Sheila believes in Irish magic and the supernatural beings said to live in the old tree on Rena's land, invoking them at times in Gaelic. Her devotion to the old men themselves begins to win over Gaughnt and Trumbell, though Findley looks for ways to steal back the deed. When they inform Sheila about their plans to build an amphitheater on the land and she learns that it would involve cutting down the tree, she rejects their plan. Findley hires a troop of performing midgets to pose as the "pixies" and to pretend that the tree is dying and that they are leaving.

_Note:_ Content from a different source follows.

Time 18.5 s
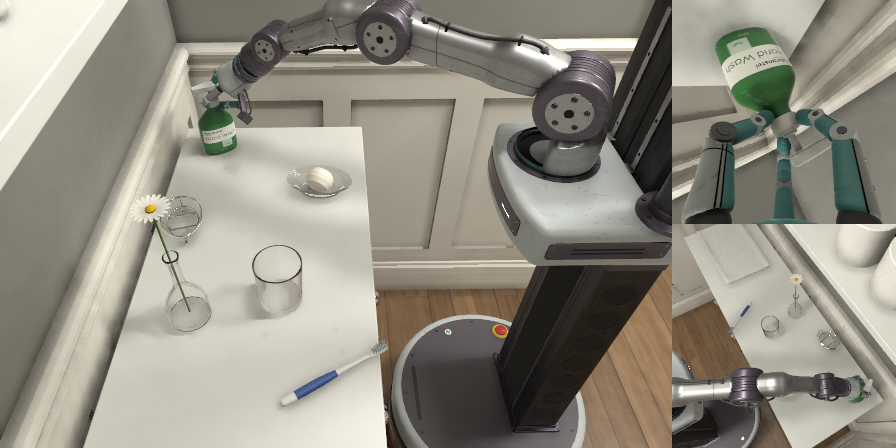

When Sheila eventually discovers the hoax with O'Davern's help, her faith in people, as well as her faith in pixies, is lost. She runs away to a convent, announcing her intention to become a nun to the Mother Superior. Meanwhile, Gaughnt chains himself to the old tree to prevent its being cut down, and is joined by Trumbell. After being confronted by the Mother Superior, the three men, now remorseful, join Sheila near the tree and announce that they can now see the "little people" themselves, although only Sheila actually sees them. The three warmly decide to adopt her, and the tree is preserved.

==Cast==
- Margaret O'Brien as Sheila O'Monahan
- Lionel Barrymore as Dr. Richard Gaughnt
- Lewis Stone as Judge James Trumbell
- Thomas Mitchell as Terence Aloysius O'Davern
- Edward Arnold as Theodore Findley
- Ray Collins as Judge Watson
- Jane Darwell as Sister Mary Brigid
- Charles Dingle as Paul Badger
- Harry Davenport as The Ancient
- Henry O'Neill as Prof. Horace Appleby
- Cyd Charisse as Rena Fairchild
- Warner Anderson as The O'Monahan
- Billy Curtis as Dugan
- Olin Howland as Witness (uncredited)

==Reception==
The film was savagely reviewed in The New York Times by resident film critic Bosley Crowther, who described the adaptation as "Peter Panning" the original play with "quasi-Barrie mores," so that "it oozes the most egregious sentiment and drips verbal lollipops."

The film earned $1,633,000 in the US and Canada and $463,000 elsewhere, causing a loss of $66,000.